What Are Fixed Income Strategies?
- Certificate of deposit and bonds are examples of fixed income, or debt securities. Debt securities identify loans that are repaid, with interest. You are essentially loaning the bank or a corporation money, and they pay you interest on a regular basis. You will earn a greater interest with a riskier investment, a BB bond as opposed to an AAA bond, but the risk of default is greater too.
- Investors diversify to earn adequate across various economic sectors. Industry, geography, maturity dates and class of securities are categories by which you should diversify fixed income. Credit rating agencies, such as Standard and Poor's and Moody's, apply ratings that classify fixed income according to risk. Riskier assets pay higher returns.
- Fixed income securities may be traded for profits. Distressed bonds can sometimes be bought cheaply and sold for large gains---amidst improving economic conditions. These are not for the faint of heart or for those who cannot afford to lose money.
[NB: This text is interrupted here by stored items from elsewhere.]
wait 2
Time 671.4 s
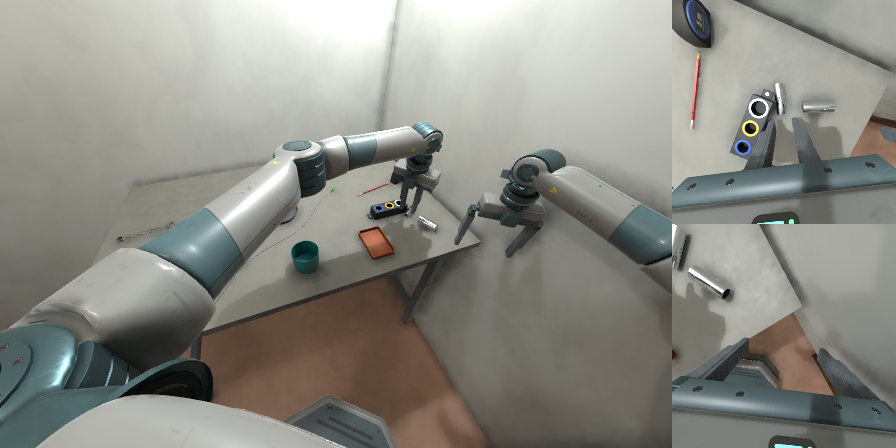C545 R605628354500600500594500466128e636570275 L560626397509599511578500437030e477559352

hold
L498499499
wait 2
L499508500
- No perfect fixed income strategy exists for all investors. Retirees prefer to purchase U.S. Treasuries and AAA corporate bonds for their safety. Younger savers, however, may be better served with broad-based and international bond funds that pay higher rates, but carry more risks.
- You might want to balance your fixed income portfolio between bond funds that issue monthly dividends and dividend-paying stocks that have payouts on a quarterly basis. Blue Chip, dividend-paying companies can be a great asset to your portfolio if the share price goes up and if the company raises its dividend on an annual basis as many companies do.